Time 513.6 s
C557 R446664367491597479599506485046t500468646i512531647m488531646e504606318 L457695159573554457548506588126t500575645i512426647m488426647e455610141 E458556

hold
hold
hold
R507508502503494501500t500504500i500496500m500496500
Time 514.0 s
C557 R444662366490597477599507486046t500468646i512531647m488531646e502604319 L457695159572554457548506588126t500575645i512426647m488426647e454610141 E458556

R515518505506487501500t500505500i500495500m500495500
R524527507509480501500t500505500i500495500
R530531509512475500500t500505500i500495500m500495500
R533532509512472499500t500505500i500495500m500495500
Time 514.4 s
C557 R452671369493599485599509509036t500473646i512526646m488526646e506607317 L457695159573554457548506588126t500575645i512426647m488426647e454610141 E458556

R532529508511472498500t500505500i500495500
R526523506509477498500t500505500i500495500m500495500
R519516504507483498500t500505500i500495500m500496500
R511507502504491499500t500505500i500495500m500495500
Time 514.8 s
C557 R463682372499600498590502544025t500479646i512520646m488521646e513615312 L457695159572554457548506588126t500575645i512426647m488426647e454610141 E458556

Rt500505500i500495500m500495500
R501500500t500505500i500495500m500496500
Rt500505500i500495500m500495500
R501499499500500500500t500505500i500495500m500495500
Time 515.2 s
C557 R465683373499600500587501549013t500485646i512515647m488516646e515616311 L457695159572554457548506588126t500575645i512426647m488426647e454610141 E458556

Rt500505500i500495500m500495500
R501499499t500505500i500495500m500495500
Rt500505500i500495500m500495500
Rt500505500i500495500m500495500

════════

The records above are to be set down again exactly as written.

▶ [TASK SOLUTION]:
Time 513.6 s
C557 R446664367491597479599506485046t500468646i512531647m488531646e504606318 L457695159573554457548506588126t500575645i512426647m488426647e455610141 E458556

hold
hold
hold
R507508502503494501500t500504500i500496500m500496500
Time 514.0 s
C557 R444662366490597477599507486046t500468646i512531647m488531646e502604319 L457695159572554457548506588126t500575645i512426647m488426647e454610141 E458556

R515518505506487501500t500505500i500495500m500495500
R524527507509480501500t500505500i500495500
R530531509512475500500t500505500i500495500m500495500
R533532509512472499500t500505500i500495500m500495500
Time 514.4 s
C557 R452671369493599485599509509036t500473646i512526646m488526646e506607317 L457695159573554457548506588126t500575645i512426647m488426647e454610141 E458556

R532529508511472498500t500505500i500495500
R526523506509477498500t500505500i500495500m500495500
R519516504507483498500t500505500i500495500m500496500
R511507502504491499500t500505500i500495500m500495500
Time 514.8 s
C557 R463682372499600498590502544025t500479646i512520646m488521646e513615312 L457695159572554457548506588126t500575645i512426647m488426647e454610141 E458556

Rt500505500i500495500m500495500
R501500500t500505500i500495500m500496500
Rt500505500i500495500m500495500
R501499499500500500500t500505500i500495500m500495500
Time 515.2 s
C557 R465683373499600500587501549013t500485646i512515647m488516646e515616311 L457695159572554457548506588126t500575645i512426647m488426647e454610141 E458556

Rt500505500i500495500m500495500
R501499499t500505500i500495500m500495500
Rt500505500i500495500m500495500
Rt500505500i500495500m500495500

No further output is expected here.